[原子力産業新聞] 2004年4月15日 第2231号 <2面>

[原子力安全委] 03年版安全白書を公表

 原子力安全委員会は9日、2003年版原子力安全白書を閣議に報告、公表した。今回の白書は、「リスク情報を活用した原子力安全規制への取組み」の章で、工学的判断に基づく決定論的評価において十分な余裕を見込む従来の方法を補完するものとして、リスク情報を活用する原子力安全規制への取組み状況について説明しているのが特徴となっている。

 リスク情報を用いた安全規制の取組みとは、リスク情報を、(1)公衆に災害を及ぼす可能性のある大事故(過酷事故)が起こることについて評価した確率(2)系統・機器等が過酷事故の発生確率にどの程度寄与するかについての定量的情報と定義し、大事故の発生確率と事故進展の解析、地理・気象条件などによる影響評価を勘案して健康リスクなどの確率論的安全評価を行う──もの。

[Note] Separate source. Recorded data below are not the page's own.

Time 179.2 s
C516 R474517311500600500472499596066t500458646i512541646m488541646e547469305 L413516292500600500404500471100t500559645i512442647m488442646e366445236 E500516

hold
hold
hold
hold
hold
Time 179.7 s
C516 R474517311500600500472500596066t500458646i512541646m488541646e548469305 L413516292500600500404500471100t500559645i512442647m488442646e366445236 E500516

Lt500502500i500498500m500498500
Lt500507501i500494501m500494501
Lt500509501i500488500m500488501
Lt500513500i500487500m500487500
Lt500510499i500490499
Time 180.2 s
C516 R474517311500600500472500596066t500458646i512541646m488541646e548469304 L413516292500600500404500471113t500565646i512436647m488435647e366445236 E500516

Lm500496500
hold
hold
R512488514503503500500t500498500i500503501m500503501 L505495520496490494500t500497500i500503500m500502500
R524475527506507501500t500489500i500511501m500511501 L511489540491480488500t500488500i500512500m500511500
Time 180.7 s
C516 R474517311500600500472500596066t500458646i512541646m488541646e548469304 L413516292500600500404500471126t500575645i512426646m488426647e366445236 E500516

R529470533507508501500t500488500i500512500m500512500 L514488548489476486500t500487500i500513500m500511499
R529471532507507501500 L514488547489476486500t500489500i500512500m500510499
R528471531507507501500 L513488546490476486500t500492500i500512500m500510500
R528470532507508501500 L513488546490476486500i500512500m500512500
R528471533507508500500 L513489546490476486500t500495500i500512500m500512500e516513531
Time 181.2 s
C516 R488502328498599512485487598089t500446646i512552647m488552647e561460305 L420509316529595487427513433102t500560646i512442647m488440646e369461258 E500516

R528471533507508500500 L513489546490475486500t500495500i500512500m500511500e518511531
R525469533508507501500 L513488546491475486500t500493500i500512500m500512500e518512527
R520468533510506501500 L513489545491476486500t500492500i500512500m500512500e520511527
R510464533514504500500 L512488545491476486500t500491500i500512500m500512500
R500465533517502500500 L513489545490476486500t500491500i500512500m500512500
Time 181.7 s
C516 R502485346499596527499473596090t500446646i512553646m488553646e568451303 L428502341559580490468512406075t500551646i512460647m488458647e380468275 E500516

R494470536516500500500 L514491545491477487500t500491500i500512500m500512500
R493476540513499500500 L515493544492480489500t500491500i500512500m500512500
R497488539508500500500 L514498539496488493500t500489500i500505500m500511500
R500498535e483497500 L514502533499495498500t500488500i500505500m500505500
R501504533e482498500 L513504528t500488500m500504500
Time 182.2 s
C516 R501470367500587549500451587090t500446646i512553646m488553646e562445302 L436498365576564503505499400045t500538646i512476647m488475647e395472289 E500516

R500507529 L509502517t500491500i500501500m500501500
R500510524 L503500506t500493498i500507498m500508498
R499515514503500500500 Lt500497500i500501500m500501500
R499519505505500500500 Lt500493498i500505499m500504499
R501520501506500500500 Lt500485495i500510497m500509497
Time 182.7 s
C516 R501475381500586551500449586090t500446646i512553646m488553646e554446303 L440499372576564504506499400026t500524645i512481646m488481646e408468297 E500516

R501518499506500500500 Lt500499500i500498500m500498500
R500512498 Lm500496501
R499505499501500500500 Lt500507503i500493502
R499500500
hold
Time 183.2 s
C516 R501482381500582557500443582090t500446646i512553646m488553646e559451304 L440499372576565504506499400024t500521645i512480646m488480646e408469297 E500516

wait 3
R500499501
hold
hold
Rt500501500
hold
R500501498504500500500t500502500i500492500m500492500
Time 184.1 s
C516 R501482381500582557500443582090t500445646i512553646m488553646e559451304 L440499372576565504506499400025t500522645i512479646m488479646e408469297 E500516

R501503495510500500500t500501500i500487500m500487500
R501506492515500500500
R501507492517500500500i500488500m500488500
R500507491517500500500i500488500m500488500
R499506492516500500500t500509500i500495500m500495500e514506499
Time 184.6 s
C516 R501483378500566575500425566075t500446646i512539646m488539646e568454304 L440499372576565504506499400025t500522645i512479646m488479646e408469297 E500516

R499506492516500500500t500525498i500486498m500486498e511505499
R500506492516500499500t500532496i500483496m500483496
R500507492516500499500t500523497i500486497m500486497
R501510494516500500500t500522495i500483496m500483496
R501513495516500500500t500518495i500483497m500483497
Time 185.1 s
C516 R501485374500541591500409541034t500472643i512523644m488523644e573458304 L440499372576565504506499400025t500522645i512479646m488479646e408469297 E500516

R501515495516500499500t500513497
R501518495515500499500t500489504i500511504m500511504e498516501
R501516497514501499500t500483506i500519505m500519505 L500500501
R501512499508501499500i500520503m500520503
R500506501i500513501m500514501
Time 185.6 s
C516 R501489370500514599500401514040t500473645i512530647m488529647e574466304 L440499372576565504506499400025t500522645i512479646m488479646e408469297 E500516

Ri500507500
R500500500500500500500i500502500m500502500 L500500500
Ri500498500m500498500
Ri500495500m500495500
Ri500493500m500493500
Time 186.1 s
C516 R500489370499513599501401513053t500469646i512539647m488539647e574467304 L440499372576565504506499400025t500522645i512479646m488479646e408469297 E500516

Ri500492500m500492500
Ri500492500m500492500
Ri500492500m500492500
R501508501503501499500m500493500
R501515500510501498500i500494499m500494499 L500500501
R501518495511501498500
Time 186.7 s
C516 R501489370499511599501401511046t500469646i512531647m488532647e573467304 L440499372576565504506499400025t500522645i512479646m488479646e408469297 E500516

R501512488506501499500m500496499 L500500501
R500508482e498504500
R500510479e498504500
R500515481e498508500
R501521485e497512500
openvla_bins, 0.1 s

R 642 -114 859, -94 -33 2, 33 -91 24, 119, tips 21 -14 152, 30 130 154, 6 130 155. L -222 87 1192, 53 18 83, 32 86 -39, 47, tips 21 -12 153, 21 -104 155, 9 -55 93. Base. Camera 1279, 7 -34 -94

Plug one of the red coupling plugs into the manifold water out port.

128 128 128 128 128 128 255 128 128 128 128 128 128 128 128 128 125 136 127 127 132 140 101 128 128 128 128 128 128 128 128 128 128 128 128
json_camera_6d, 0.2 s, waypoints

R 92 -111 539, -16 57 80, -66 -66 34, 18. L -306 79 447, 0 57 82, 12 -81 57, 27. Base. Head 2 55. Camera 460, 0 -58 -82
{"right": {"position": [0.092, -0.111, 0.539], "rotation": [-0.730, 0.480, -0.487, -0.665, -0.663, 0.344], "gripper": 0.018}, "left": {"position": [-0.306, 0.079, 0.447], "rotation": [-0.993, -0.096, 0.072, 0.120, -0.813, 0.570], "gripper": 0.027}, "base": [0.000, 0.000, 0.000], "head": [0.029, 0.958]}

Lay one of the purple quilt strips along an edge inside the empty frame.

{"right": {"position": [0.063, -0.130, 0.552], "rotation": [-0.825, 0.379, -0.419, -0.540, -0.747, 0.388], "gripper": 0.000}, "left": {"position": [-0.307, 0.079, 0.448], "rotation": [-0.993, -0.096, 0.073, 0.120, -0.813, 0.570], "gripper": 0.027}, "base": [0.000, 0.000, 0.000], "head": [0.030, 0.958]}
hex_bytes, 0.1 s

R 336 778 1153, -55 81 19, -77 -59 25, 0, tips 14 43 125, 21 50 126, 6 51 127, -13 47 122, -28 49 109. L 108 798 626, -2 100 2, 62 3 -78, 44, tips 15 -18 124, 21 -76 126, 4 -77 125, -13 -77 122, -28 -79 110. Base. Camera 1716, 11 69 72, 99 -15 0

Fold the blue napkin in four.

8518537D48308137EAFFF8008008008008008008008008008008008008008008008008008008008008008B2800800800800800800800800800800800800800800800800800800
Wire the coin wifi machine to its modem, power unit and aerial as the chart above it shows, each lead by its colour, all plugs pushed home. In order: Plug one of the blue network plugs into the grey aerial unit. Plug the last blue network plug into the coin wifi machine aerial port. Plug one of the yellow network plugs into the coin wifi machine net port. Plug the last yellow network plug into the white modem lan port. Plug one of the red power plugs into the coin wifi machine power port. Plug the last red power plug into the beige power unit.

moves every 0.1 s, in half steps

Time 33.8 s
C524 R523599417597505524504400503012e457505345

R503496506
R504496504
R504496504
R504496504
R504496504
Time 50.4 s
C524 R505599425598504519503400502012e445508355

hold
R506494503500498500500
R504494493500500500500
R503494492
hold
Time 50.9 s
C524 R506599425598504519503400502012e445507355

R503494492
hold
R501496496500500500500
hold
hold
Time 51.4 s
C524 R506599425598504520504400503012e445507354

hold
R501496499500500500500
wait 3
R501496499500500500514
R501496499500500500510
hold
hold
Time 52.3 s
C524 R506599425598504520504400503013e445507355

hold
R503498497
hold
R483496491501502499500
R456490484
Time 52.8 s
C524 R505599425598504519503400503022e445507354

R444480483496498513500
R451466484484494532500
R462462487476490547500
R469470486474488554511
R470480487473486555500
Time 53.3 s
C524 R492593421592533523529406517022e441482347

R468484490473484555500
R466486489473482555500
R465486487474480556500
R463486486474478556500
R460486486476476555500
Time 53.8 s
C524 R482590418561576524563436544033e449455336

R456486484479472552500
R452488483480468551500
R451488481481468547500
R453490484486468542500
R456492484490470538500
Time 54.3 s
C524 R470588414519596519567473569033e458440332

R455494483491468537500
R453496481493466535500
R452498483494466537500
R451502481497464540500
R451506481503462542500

発電用原子炉での運転経験に基づく事故・トラブルのデータや、施設の事故に関する研究成果の蓄積により、リスクが顕在化する確率を定量的に評価する技術(リスク評価技術)が向上してきたことから、活用が可能となった。

 また白書では、リスク情報活用の意義として、安全確保を定量的に評価・確認することにより、安全規制の合理性、整合性、透明性を向上させることができること、リスク情報の活用により、安全性の重要度を考慮して、安全規制のための資源(人材、物質、資金)を適正に配分することなどを提示。今後の導入への取組みとして、(1)多重防護の考え方を堅持した上で、工学的判断や決定論的判断に基づく従来規制をリスク情報を用いて補完・高度化していく(2)検査の重点化など、運転・保守段階の安全規制に対して、リスク情報の活用を導入する(段階的導入)(3)国民の広い理解を得る努力を継続的に進める(4)原子力安全委員会は概ね3年内を目処に進捗状況を評価し、リスク情報を利用した安全規制への進展を図る──を挙げている。

 原子力安全委は昨年12月、定量的な安全目標を明らかにする取組みとして、「安全目標に関する調査審議状況の中間取りまとめ」を行った。定量的目標案として、原子力施設の事故に起因する、施設敷地境界付近の公衆個人の放射線被ばくによる平均急性死亡リスクは、年当たり百万分の一程度を、また施設からある範囲の距離にある公衆個人の放射線被ばくによって生じ得るがんによる平均死亡リスクは、年当たり百万分の一程度をそれぞれ超えないように抑制することを規定している。

 白書はこのほか、第二編「平成十五年の動き」で、「定期安全管理審査制度」「健全性評価制度」等の、抜本的に改革された安全規制も紹介している。